Changing view of input breaks graph

VRehnberg · May 4, 2021, 3:12pm

I want to compute the gradient between an input and an output. However, when I change the view of the input I get an error message

RuntimeError: One of the differentiated Tensors appears to not have been used in the graph. Set allow_unused=True if this is the desired behavior.

What I’ve tried is

import torch

func = torch.nn.Linear(5, 6)
x = torch.rand(3, 5, requires_grad=True)
for x_row in x.unbind(0):
    y_row = func(x_row)
    torch.autograd.grad(y_row, [x_row], grad_outputs=torch.ones_like(y_row), create_graph=True)[0]
    # This is fine

y = func(x)
for x_row, y_row in zip(torch.split(x, 1, dim=0), torch.split(y, 1, dim=0)):
    torch.autograd.grad(y_row, [x_row], grad_outputs=torch.ones_like(y_row), create_graph=True)[0]
    # RuntimeError

y = func(x)
for x_row, y_row in zip(x.unbind(0), y.unbind(0)):
    torch.autograd.grad(y_row, [x_row], grad_outputs=torch.ones_like(y_row), create_graph=True)[0]
    # RuntimeError


x_row = torch.rand(1, 5, requires_grad=True)
x_row = x_row.flatten()
y_row = func(x_row)
torch.autograd.grad(y_row, [x_row], grad_outputs=torch.ones_like(y_row), create_graph=True)[0]
# This is fine

x_row = torch.rand(1, 5, requires_grad=True)
y_row = func(x_row)
x_row = x_row.flatten()
y_row = y_row.flatten()
torch.autograd.grad(y_row, [x_row], grad_outputs=torch.ones_like(y_row), create_graph=True)[0]
# RuntimeError

How am I supposed to do this?

VRehnberg · May 5, 2021, 11:36am

So the problem is probably quite obvious. It has to do with the direction of the DAG of gradients.

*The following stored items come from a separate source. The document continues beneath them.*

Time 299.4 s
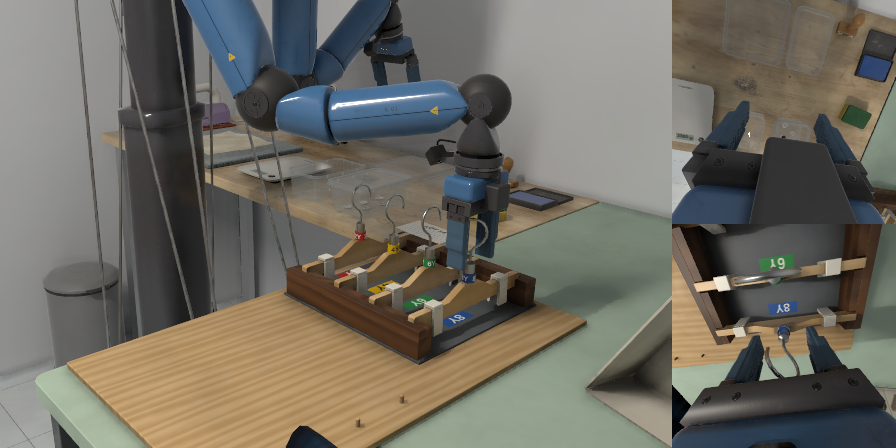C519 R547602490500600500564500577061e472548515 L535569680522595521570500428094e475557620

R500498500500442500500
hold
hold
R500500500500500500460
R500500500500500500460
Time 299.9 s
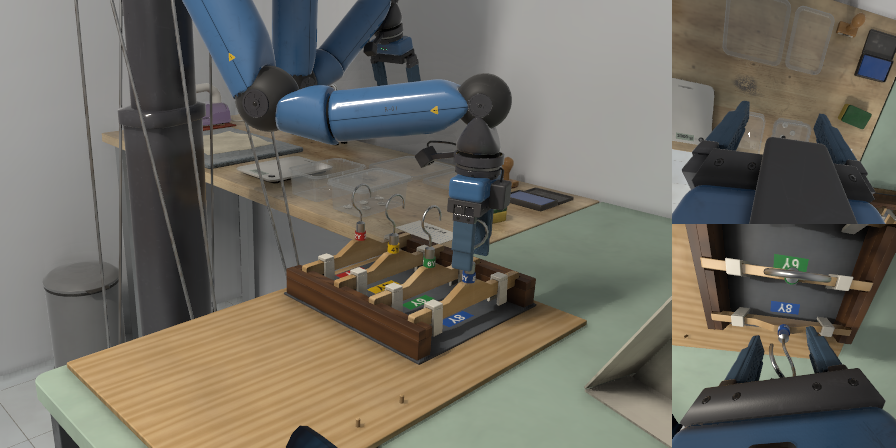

A possible way to rework this is

import torch

func = torch.nn.Linear(5, 6)
x = torch.rand(3, 5, requires_grad=True)
x_rows = x.unbind(0)
x = torch.vstack(x_rows)
y_rows = func(x).unbind(0)
for x_row, y_row in zip(x_rows, y_rows):
    torch.autograd.grad(y_row, [x_row], grad_outputs=torch.ones_like(y_row), create_graph=True)[0]

However, I wouldn’t consider this to be a solution as this depends on having access to what is put into the model. The best outcome would be if the experimental feature vmap would turn out to work together with autograd.grad.